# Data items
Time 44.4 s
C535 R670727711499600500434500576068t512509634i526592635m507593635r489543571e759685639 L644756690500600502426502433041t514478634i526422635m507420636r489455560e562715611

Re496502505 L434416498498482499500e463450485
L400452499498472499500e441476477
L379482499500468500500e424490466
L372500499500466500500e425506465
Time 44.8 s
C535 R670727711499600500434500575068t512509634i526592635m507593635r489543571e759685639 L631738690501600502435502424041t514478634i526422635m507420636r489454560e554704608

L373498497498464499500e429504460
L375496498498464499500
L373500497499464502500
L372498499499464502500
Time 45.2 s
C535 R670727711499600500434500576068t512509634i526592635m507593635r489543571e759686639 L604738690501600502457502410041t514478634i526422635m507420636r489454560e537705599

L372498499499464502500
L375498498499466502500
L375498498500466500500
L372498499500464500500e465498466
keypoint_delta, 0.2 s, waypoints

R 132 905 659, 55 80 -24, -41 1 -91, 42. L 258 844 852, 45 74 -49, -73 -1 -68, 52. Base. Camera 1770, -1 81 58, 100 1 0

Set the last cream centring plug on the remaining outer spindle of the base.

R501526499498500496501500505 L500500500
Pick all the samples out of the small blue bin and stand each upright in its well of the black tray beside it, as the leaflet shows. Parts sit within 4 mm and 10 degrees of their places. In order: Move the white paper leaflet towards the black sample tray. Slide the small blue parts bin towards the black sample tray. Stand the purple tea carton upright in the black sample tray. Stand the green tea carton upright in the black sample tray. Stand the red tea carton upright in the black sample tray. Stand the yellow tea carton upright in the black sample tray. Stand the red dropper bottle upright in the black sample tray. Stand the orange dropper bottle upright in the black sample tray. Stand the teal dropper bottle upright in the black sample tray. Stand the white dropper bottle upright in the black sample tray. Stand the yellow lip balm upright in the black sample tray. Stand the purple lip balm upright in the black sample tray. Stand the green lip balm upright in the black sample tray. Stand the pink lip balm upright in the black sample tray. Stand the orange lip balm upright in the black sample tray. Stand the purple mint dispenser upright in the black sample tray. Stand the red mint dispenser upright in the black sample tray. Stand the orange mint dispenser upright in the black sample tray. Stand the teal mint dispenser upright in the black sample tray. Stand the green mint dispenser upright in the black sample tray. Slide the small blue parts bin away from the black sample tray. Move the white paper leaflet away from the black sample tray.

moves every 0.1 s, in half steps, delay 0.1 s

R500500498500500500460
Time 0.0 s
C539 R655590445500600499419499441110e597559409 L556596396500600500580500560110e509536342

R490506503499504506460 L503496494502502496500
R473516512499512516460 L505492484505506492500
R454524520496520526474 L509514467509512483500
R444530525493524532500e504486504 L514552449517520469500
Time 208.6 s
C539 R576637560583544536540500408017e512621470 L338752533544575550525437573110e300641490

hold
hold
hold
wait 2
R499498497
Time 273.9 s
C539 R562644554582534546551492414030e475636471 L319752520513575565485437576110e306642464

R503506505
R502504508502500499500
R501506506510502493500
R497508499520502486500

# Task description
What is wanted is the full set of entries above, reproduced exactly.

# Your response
Time 44.4 s
C535 R670727711499600500434500576068t512509634i526592635m507593635r489543571e759685639 L644756690500600502426502433041t514478634i526422635m507420636r489455560e562715611

Re496502505 L434416498498482499500e463450485
L400452499498472499500e441476477
L379482499500468500500e424490466
L372500499500466500500e425506465
Time 44.8 s
C535 R670727711499600500434500575068t512509634i526592635m507593635r489543571e759685639 L631738690501600502435502424041t514478634i526422635m507420636r489454560e554704608

L373498497498464499500e429504460
L375496498498464499500
L373500497499464502500
L372498499499464502500
Time 45.2 s
C535 R670727711499600500434500576068t512509634i526592635m507593635r489543571e759686639 L604738690501600502457502410041t514478634i526422635m507420636r489454560e537705599

L372498499499464502500
L375498498499466502500
L375498498500466500500
L372498499500464500500e465498466
keypoint_delta, 0.2 s, waypoints

R 132 905 659, 55 80 -24, -41 1 -91, 42. L 258 844 852, 45 74 -49, -73 -1 -68, 52. Base. Camera 1770, -1 81 58, 100 1 0

Set the last cream centring plug on the remaining outer spindle of the base.

R501526499498500496501500505 L500500500
Pick all the samples out of the small blue bin and stand each upright in its well of the black tray beside it, as the leaflet shows. Parts sit within 4 mm and 10 degrees of their places. In order: Move the white paper leaflet towards the black sample tray. Slide the small blue parts bin towards the black sample tray. Stand the purple tea carton upright in the black sample tray. Stand the green tea carton upright in the black sample tray. Stand the red tea carton upright in the black sample tray. Stand the yellow tea carton upright in the black sample tray. Stand the red dropper bottle upright in the black sample tray. Stand the orange dropper bottle upright in the black sample tray. Stand the teal dropper bottle upright in the black sample tray. Stand the white dropper bottle upright in the black sample tray. Stand the yellow lip balm upright in the black sample tray. Stand the purple lip balm upright in the black sample tray. Stand the green lip balm upright in the black sample tray. Stand the pink lip balm upright in the black sample tray. Stand the orange lip balm upright in the black sample tray. Stand the purple mint dispenser upright in the black sample tray. Stand the red mint dispenser upright in the black sample tray. Stand the orange mint dispenser upright in the black sample tray. Stand the teal mint dispenser upright in the black sample tray. Stand the green mint dispenser upright in the black sample tray. Slide the small blue parts bin away from the black sample tray. Move the white paper leaflet away from the black sample tray.

moves every 0.1 s, in half steps, delay 0.1 s

R500500498500500500460
Time 0.0 s
C539 R655590445500600499419499441110e597559409 L556596396500600500580500560110e509536342

R490506503499504506460 L503496494502502496500
R473516512499512516460 L505492484505506492500
R454524520496520526474 L509514467509512483500
R444530525493524532500e504486504 L514552449517520469500
Time 208.6 s
C539 R576637560583544536540500408017e512621470 L338752533544575550525437573110e300641490

hold
hold
hold
wait 2
R499498497
Time 273.9 s
C539 R562644554582534546551492414030e475636471 L319752520513575565485437576110e306642464

R503506505
R502504508502500499500
R501506506510502493500
R497508499520502486500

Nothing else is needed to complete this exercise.